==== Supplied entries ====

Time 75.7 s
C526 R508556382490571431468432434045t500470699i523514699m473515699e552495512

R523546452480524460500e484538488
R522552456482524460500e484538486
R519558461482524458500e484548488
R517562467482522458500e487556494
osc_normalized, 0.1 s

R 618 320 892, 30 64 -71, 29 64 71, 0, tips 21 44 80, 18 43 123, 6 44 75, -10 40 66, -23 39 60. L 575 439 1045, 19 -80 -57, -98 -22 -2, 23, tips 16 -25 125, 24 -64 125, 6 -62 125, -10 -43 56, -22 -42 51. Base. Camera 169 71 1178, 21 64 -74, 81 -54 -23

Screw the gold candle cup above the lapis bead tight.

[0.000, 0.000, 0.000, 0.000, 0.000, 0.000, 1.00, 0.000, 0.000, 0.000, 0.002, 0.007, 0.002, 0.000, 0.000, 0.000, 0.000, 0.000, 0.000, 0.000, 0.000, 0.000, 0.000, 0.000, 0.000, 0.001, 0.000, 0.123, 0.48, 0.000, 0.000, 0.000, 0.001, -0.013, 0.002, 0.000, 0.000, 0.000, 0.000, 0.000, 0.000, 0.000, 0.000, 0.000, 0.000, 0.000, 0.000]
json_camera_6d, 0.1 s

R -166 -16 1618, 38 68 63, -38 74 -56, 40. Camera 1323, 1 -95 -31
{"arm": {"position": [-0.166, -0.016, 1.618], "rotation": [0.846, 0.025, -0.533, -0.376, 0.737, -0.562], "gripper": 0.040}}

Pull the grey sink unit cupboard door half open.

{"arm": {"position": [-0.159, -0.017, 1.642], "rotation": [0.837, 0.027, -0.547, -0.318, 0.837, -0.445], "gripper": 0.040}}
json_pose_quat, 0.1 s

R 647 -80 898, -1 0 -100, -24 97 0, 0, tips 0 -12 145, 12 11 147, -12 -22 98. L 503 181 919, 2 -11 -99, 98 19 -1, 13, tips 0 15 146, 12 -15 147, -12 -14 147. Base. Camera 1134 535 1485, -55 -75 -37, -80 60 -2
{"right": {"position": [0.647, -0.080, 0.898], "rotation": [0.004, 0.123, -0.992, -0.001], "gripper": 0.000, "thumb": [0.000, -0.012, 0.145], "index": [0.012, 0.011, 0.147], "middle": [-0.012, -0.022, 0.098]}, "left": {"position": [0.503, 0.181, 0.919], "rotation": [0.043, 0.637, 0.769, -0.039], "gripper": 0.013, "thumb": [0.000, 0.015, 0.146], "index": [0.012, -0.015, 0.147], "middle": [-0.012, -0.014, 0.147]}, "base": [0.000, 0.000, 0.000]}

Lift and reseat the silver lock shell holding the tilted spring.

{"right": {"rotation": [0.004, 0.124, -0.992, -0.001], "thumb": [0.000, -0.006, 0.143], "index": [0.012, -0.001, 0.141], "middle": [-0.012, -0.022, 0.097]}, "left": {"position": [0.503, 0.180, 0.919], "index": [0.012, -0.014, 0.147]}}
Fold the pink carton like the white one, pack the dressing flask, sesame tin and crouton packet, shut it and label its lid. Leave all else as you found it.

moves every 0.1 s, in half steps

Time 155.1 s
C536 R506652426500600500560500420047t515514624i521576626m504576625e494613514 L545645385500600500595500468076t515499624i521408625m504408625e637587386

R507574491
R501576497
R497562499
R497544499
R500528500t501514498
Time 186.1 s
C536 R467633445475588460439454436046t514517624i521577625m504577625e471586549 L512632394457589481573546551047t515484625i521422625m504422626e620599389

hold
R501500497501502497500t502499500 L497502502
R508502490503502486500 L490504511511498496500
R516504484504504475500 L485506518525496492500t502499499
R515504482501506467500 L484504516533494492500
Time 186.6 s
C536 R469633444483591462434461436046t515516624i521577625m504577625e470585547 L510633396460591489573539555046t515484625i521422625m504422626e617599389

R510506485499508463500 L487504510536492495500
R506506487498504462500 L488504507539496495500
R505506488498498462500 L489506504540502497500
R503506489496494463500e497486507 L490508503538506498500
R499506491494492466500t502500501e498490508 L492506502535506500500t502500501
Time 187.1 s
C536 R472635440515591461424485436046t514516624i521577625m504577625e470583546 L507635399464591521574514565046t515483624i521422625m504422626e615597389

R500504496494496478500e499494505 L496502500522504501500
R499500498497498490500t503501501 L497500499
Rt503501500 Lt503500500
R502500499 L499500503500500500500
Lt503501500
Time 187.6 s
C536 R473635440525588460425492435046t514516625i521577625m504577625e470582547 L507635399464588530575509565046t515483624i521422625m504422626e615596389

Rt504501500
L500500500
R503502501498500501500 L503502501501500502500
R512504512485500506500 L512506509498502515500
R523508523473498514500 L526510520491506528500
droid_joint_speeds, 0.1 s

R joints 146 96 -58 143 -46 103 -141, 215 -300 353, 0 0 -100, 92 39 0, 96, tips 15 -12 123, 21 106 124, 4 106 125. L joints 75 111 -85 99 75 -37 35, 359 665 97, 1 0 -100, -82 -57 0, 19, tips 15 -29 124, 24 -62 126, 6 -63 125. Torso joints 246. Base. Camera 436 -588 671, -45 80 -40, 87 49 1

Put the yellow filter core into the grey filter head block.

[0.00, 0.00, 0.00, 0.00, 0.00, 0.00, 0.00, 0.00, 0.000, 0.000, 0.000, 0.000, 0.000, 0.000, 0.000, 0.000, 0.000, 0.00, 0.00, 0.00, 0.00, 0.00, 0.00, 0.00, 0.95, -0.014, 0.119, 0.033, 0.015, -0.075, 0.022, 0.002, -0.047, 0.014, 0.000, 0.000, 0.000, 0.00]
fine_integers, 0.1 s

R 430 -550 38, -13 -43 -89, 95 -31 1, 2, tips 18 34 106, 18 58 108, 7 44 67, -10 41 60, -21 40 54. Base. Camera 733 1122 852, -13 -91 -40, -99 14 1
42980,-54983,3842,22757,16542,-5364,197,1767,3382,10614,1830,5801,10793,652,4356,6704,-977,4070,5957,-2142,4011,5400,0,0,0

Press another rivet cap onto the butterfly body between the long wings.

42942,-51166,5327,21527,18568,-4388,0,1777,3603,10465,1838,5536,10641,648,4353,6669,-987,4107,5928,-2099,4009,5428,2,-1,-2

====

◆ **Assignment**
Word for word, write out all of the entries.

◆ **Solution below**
Time 75.7 s
C526 R508556382490571431468432434045t500470699i523514699m473515699e552495512

R523546452480524460500e484538488
R522552456482524460500e484538486
R519558461482524458500e484548488
R517562467482522458500e487556494
osc_normalized, 0.1 s

R 618 320 892, 30 64 -71, 29 64 71, 0, tips 21 44 80, 18 43 123, 6 44 75, -10 40 66, -23 39 60. L 575 439 1045, 19 -80 -57, -98 -22 -2, 23, tips 16 -25 125, 24 -64 125, 6 -62 125, -10 -43 56, -22 -42 51. Base. Camera 169 71 1178, 21 64 -74, 81 -54 -23

Screw the gold candle cup above the lapis bead tight.

[0.000, 0.000, 0.000, 0.000, 0.000, 0.000, 1.00, 0.000, 0.000, 0.000, 0.002, 0.007, 0.002, 0.000, 0.000, 0.000, 0.000, 0.000, 0.000, 0.000, 0.000, 0.000, 0.000, 0.000, 0.000, 0.001, 0.000, 0.123, 0.48, 0.000, 0.000, 0.000, 0.001, -0.013, 0.002, 0.000, 0.000, 0.000, 0.000, 0.000, 0.000, 0.000, 0.000, 0.000, 0.000, 0.000, 0.000]
json_camera_6d, 0.1 s

R -166 -16 1618, 38 68 63, -38 74 -56, 40. Camera 1323, 1 -95 -31
{"arm": {"position": [-0.166, -0.016, 1.618], "rotation": [0.846, 0.025, -0.533, -0.376, 0.737, -0.562], "gripper": 0.040}}

Pull the grey sink unit cupboard door half open.

{"arm": {"position": [-0.159, -0.017, 1.642], "rotation": [0.837, 0.027, -0.547, -0.318, 0.837, -0.445], "gripper": 0.040}}
json_pose_quat, 0.1 s

R 647 -80 898, -1 0 -100, -24 97 0, 0, tips 0 -12 145, 12 11 147, -12 -22 98. L 503 181 919, 2 -11 -99, 98 19 -1, 13, tips 0 15 146, 12 -15 147, -12 -14 147. Base. Camera 1134 535 1485, -55 -75 -37, -80 60 -2
{"right": {"position": [0.647, -0.080, 0.898], "rotation": [0.004, 0.123, -0.992, -0.001], "gripper": 0.000, "thumb": [0.000, -0.012, 0.145], "index": [0.012, 0.011, 0.147], "middle": [-0.012, -0.022, 0.098]}, "left": {"position": [0.503, 0.181, 0.919], "rotation": [0.043, 0.637, 0.769, -0.039], "gripper": 0.013, "thumb": [0.000, 0.015, 0.146], "index": [0.012, -0.015, 0.147], "middle": [-0.012, -0.014, 0.147]}, "base": [0.000, 0.000, 0.000]}

Lift and reseat the silver lock shell holding the tilted spring.

{"right": {"rotation": [0.004, 0.124, -0.992, -0.001], "thumb": [0.000, -0.006, 0.143], "index": [0.012, -0.001, 0.141], "middle": [-0.012, -0.022, 0.097]}, "left": {"position": [0.503, 0.180, 0.919], "index": [0.012, -0.014, 0.147]}}
Fold the pink carton like the white one, pack the dressing flask, sesame tin and crouton packet, shut it and label its lid. Leave all else as you found it.

moves every 0.1 s, in half steps

Time 155.1 s
C536 R506652426500600500560500420047t515514624i521576626m504576625e494613514 L545645385500600500595500468076t515499624i521408625m504408625e637587386

R507574491
R501576497
R497562499
R497544499
R500528500t501514498
Time 186.1 s
C536 R467633445475588460439454436046t514517624i521577625m504577625e471586549 L512632394457589481573546551047t515484625i521422625m504422626e620599389

hold
R501500497501502497500t502499500 L497502502
R508502490503502486500 L490504511511498496500
R516504484504504475500 L485506518525496492500t502499499
R515504482501506467500 L484504516533494492500
Time 186.6 s
C536 R469633444483591462434461436046t515516624i521577625m504577625e470585547 L510633396460591489573539555046t515484625i521422625m504422626e617599389

R510506485499508463500 L487504510536492495500
R506506487498504462500 L488504507539496495500
R505506488498498462500 L489506504540502497500
R503506489496494463500e497486507 L490508503538506498500
R499506491494492466500t502500501e498490508 L492506502535506500500t502500501
Time 187.1 s
C536 R472635440515591461424485436046t514516624i521577625m504577625e470583546 L507635399464591521574514565046t515483624i521422625m504422626e615597389

R500504496494496478500e499494505 L496502500522504501500
R499500498497498490500t503501501 L497500499
Rt503501500 Lt503500500
R502500499 L499500503500500500500
Lt503501500
Time 187.6 s
C536 R473635440525588460425492435046t514516625i521577625m504577625e470582547 L507635399464588530575509565046t515483624i521422625m504422626e615596389

Rt504501500
L500500500
R503502501498500501500 L503502501501500502500
R512504512485500506500 L512506509498502515500
R523508523473498514500 L526510520491506528500
droid_joint_speeds, 0.1 s

R joints 146 96 -58 143 -46 103 -141, 215 -300 353, 0 0 -100, 92 39 0, 96, tips 15 -12 123, 21 106 124, 4 106 125. L joints 75 111 -85 99 75 -37 35, 359 665 97, 1 0 -100, -82 -57 0, 19, tips 15 -29 124, 24 -62 126, 6 -63 125. Torso joints 246. Base. Camera 436 -588 671, -45 80 -40, 87 49 1

Put the yellow filter core into the grey filter head block.

[0.00, 0.00, 0.00, 0.00, 0.00, 0.00, 0.00, 0.00, 0.000, 0.000, 0.000, 0.000, 0.000, 0.000, 0.000, 0.000, 0.000, 0.00, 0.00, 0.00, 0.00, 0.00, 0.00, 0.00, 0.95, -0.014, 0.119, 0.033, 0.015, -0.075, 0.022, 0.002, -0.047, 0.014, 0.000, 0.000, 0.000, 0.00]
fine_integers, 0.1 s

R 430 -550 38, -13 -43 -89, 95 -31 1, 2, tips 18 34 106, 18 58 108, 7 44 67, -10 41 60, -21 40 54. Base. Camera 733 1122 852, -13 -91 -40, -99 14 1
42980,-54983,3842,22757,16542,-5364,197,1767,3382,10614,1830,5801,10793,652,4356,6704,-977,4070,5957,-2142,4011,5400,0,0,0

Press another rivet cap onto the butterfly body between the long wings.

42942,-51166,5327,21527,18568,-4388,0,1777,3603,10465,1838,5536,10641,648,4353,6669,-987,4107,5928,-2099,4009,5428,2,-1,-2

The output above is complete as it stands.